Utilizing Data Opportunities and Risks in Insurance to Protect Customers and Drive Greater DifferentiationInsurers Have a Great Opportunity to Become Guardians of Customer Data
The rapid rise of digitalization and new data-gathering technologies has encouraged a lot of well-meaning advice about how insurers can use data more effectively to generate business and provide better customer service. Such advice is often restricted to personalization, pre-populating forms, self-service client portals and streamlining the claims process.
This advice has become overly predictable and lacks imagination. Insurers have a great opportunity here to become trusted guardians of customer data, while offering valuable services, rather than simply attracting short-term business by being the cheapest and being restricted by the confines of a ‘commodity’. The challenge lies in having the right data at the right time for the right customer.
Data gathering hurdles
Greater data-sharing opportunities and collaboration makes it easier to identify and understand good customers, not just the bad.
Organizations like banks and supermarkets have an ongoing and in-depth view of their customers’ data, providing deep insight into their behaviour - what appeals to them, what they’re looking for, and what their risk profile looks like.
By contrast, as an insurer you will get snapshot information at underwriting, but after that there’s little or no contact with a customer unless of course they make a claim, the point at which you find out most about their customers, good and bad.
Imagine you had the ability to track many of the things your customers take a gamble on today. Like it or not, phones are now being used to track our movements, both on our phones and our location, and IoT is able to track objects like fridges and washing machines to detect problems that could cause insurance risk, which may otherwise go unnoticed.

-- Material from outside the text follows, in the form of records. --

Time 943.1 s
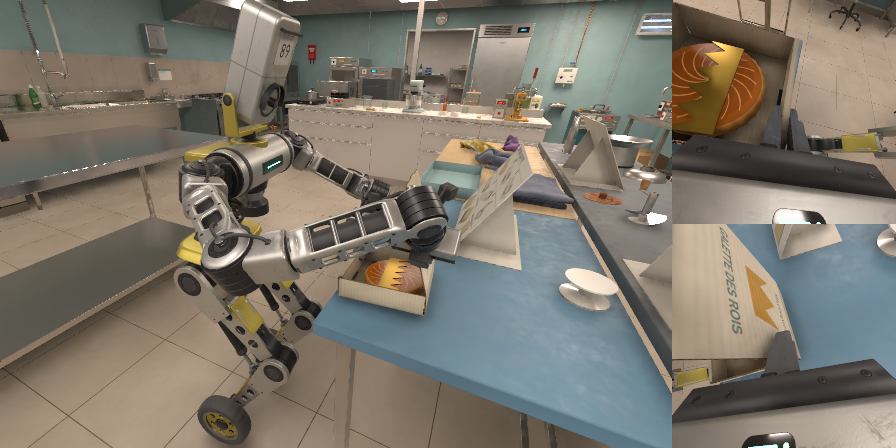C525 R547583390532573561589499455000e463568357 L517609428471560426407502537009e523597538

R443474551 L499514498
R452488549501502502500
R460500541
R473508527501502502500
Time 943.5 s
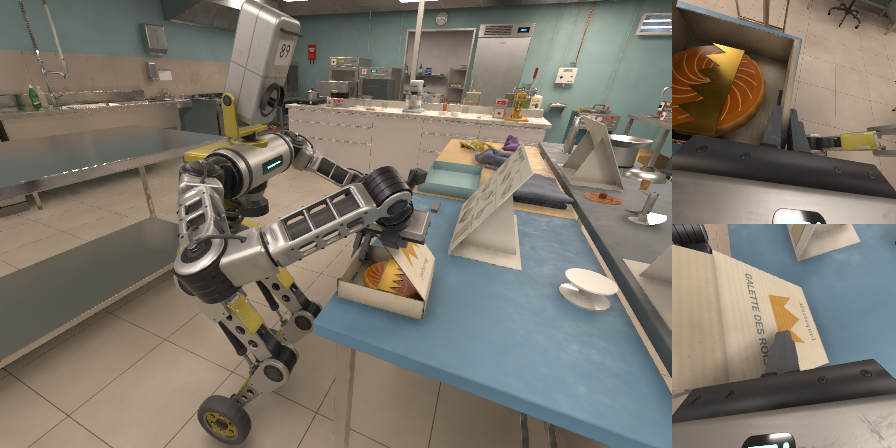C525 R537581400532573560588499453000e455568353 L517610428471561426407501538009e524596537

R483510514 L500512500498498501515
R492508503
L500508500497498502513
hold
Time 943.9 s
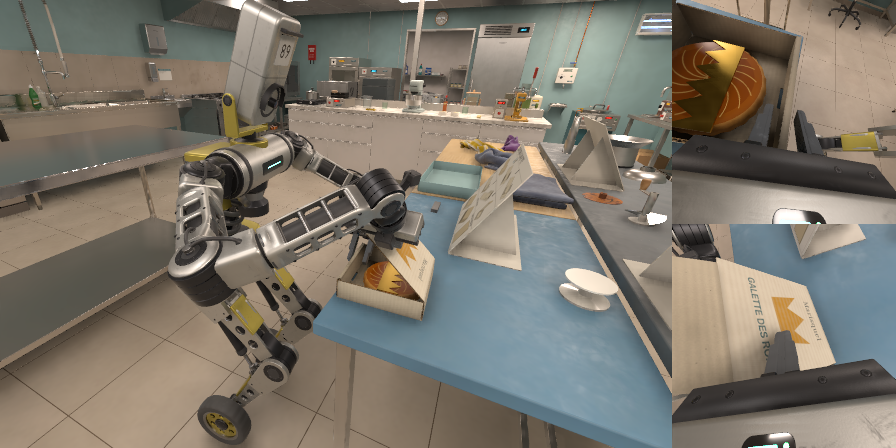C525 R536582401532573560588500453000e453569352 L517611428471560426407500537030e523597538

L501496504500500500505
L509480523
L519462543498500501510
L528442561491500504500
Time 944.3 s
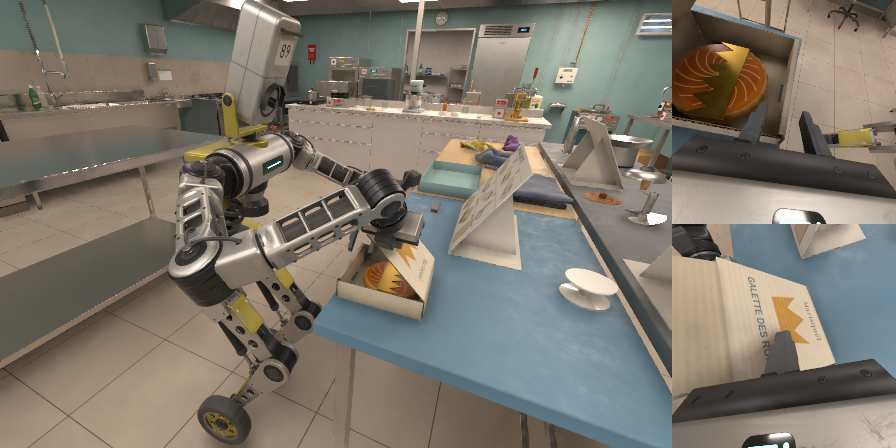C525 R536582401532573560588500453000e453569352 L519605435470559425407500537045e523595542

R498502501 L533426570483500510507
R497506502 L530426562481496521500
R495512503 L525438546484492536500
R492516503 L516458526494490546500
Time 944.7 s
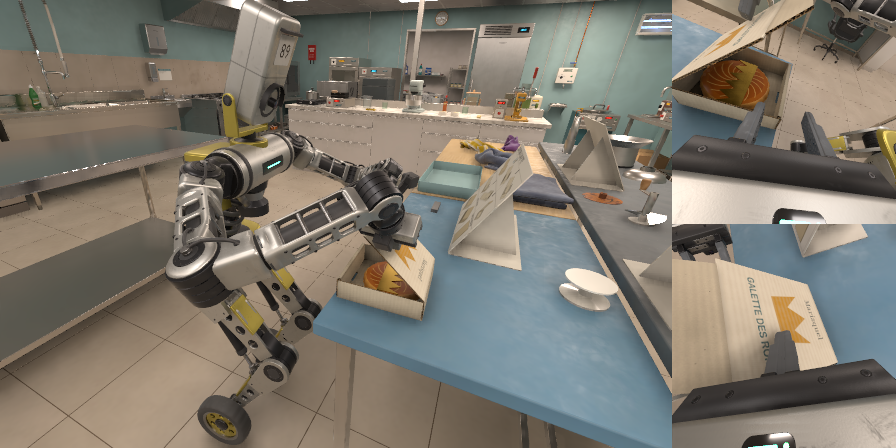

There are two key barriers keeping this information out of reach - people’s natural suspicion about how their personal data is being used and concern about its security, and the sector’s current inability to incentivise customers sufficiently to take it on.
Why should people let an insurer track their day to day activities if all they get in return is a small reduction in their premium? What’s far more likely to convince them is being offered something that significantly helps improve their life, keep them safe from harm or loss, or even save them money. So what might that look like?
Creating more data capture opportunities
Imagine your fridge has had a manufacturer recall notice for causing fires and your insurer can let you know immediately, cutting the risk to your home and property? This kind of protection against loss of possessions, and the resulting stress and inconvenience, is surely a genuine win-win scenario.
Of course, the rapid growth in this kind of data collection and exploitation comes with a threat from fraudsters seeking to hijack information and use it for criminal purposes, so it’s critical for insurers to protect customers against this too.
Data collaboration to combat cyber threats
In the past, claims systems have only passed the minimum data to fraud teams, focusing on required data for a single specific purpose. The technical challenges of cleansing and preparing data more broadly often outweighed the benefits of sharing it. Huge strides have been made in the fight to stay one step ahead of the criminals, and data sharing and analysis has a big part to play.
Today those barriers have been significantly reduced, creating greater data-sharing opportunities across teams to enable more accurate fraud identification, especially when combined with third-party and industry data, connected through advanced entity networks and link analysis.
Greater data-sharing opportunities and collaboration makes it easier to identify and understand good customers, not just the bad. For example, you as an insurers can delineate the risk profiles of an applicant who shares an address with another customer. Although the two may have the same address and possibly surname, their risk profiles could be wildly different.
If one has never made a claim, insurers will want to factor that into competitive rates; if the other is behind on renewals and applies for a second policy, insurers will want to ensure that’s flagged.
Insurers will no longer miss an opportunity with good customers because underwriting has not made the connection that a good fraud detection system does automatically.
At the end of the day, insurers are looking to protect good customers whether it’s preventing car theft or foiling fraudsters; and the trick to doing both lies in the data.